- For anyone interested in viewing the scenic flora, fauna and geology of the Garner state Park, there is 0.6 miles of surfaced road area for bike riding and day hiking, plus 5.5 miles of unpaved trails for hiking. These trails provide access to the park.
The park has an abundance of White-tailed and Axis deer, Rio Grande Turkey, Morning Dove, Eastern Bluebirds, Golden-cheeked Warblers, Black Rocks Squirrels, Fox Squirrels, Raccoons, and many other animal species.
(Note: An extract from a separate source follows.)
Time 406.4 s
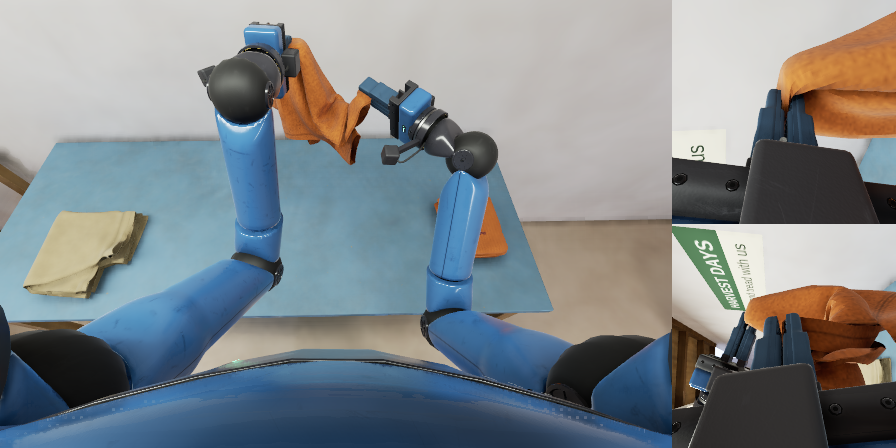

There is also an abundance of trees such as Mesquite, Texas Red Bud, Bald Cypress, Western Ash Juniper, Spanish Oak, Lacey Oak, Texas Madrone, Cedar Elm, and Pecan, as well as Mountain Laurel and Agarita shrubs.
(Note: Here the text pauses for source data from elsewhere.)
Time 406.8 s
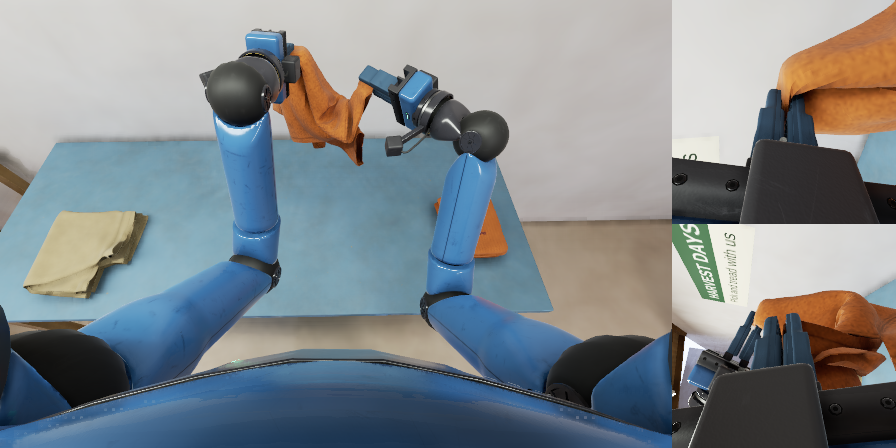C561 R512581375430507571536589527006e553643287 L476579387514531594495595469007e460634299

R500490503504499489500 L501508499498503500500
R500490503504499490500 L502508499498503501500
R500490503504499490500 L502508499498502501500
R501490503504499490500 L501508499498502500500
Deep canyons, crystal-clear streams, high mesas, and carved limestone cliffs are the brush strokes in the geologic painting of this intriguing terrain. Many back country paved roads wind through canyons along streams here, offering the traveler a different pace from the freeway rush.
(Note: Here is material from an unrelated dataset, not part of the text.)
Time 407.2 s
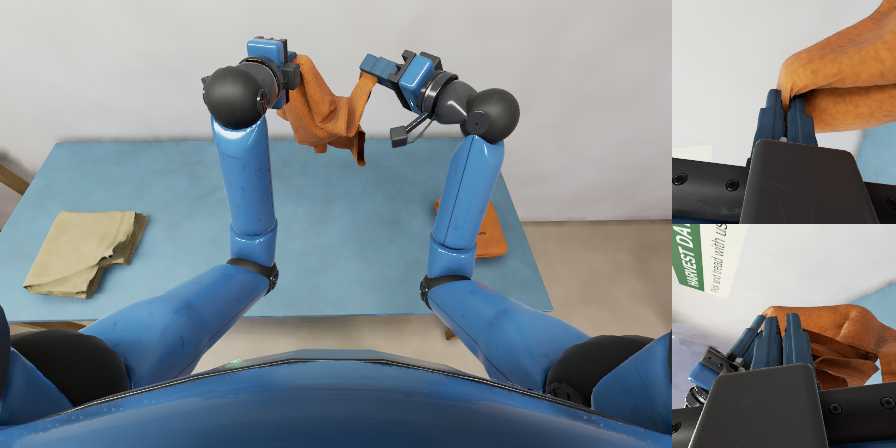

The rock formations in this area are early Cretaceous in age, deposited over millions of years in warm, shallow seas that once covered Texas. The Glen Rose formation, a collection of limestone, shale, marl, and siltstone beds, was deposited along the shifting margins of the sea where dinosaurs roamed in great numbers, leaving their footprints in the sands. The Cretaceous Sea then spread over Texas, depositing the Edwards Formation (limestone), over the Glen Rose beds. This sequence of strata, Glen Rose below, Edwards above, is found throughout this area.